Reputation: 449
Let's say I have a ColorPalette class that looks like the following:
class ColorPalette {
static const Map<int, Color> gray = {
400: Color(0xFFDDDDDD),
500: Color(0xFFEEEEEE),
// ...
};
// Primary colors in separate variable
static const Color primaryBlue = Color(0xFF0000FF);
// ...
}
And if I were to assign a color value of the map to a variable that expects a const value:
class SomeOtherClass {
static const Map<String, Color> stateColor = {
// Error
'pressed': ColorPalette.gray[500],
}
}
Complains that "Const variables must be initialized with a constant value."
But this works fine:
...
'pressed': ColorPalette.primaryBlue,
...
Plus when assigning map, doing 500: const Color(...)
or static const Map<int, Color> gray = const {...}
didn't work either.
So I suspect that this is throwing error probably because compiler doesn't evaluate all entries in the map during compile time and therefore, the value being accessed with the given key can be only known during runtime?

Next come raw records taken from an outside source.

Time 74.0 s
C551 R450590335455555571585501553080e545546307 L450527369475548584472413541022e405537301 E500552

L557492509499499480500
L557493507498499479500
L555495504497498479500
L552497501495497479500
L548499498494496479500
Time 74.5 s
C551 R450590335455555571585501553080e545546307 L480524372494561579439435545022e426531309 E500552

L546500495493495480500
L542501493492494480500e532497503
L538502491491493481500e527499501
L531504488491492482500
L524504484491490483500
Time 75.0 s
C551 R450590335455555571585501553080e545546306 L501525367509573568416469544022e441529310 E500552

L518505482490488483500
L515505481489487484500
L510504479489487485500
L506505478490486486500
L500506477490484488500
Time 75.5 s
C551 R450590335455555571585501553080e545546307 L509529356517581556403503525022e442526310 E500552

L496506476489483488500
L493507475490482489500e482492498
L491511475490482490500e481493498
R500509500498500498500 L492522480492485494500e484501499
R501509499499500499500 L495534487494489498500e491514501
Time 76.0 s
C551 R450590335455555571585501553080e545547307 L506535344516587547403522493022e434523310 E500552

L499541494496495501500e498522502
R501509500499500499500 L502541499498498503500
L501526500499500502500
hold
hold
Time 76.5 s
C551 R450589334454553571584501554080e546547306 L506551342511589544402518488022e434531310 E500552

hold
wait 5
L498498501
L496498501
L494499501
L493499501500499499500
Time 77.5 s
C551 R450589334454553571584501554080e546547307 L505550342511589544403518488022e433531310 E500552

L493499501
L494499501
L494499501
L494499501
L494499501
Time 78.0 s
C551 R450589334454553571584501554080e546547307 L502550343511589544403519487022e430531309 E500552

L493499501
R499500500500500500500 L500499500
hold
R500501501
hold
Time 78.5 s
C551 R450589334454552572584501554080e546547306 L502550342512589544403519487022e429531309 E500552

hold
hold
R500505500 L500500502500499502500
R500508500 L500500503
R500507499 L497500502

Is there any workaround to assign value from a map to a variable that expects a const value?
Upvotes: 2
Views: 2209
Reputation: 71723
There is no workaround.
An expression of the form e1[e2]
cannot be a constant. The []
operator is a method (all user-definable operators are), and you cannot call a method at compile time except for a very small number of operations on known system types. Map lookup, even on constant maps, is not one of those exceptions.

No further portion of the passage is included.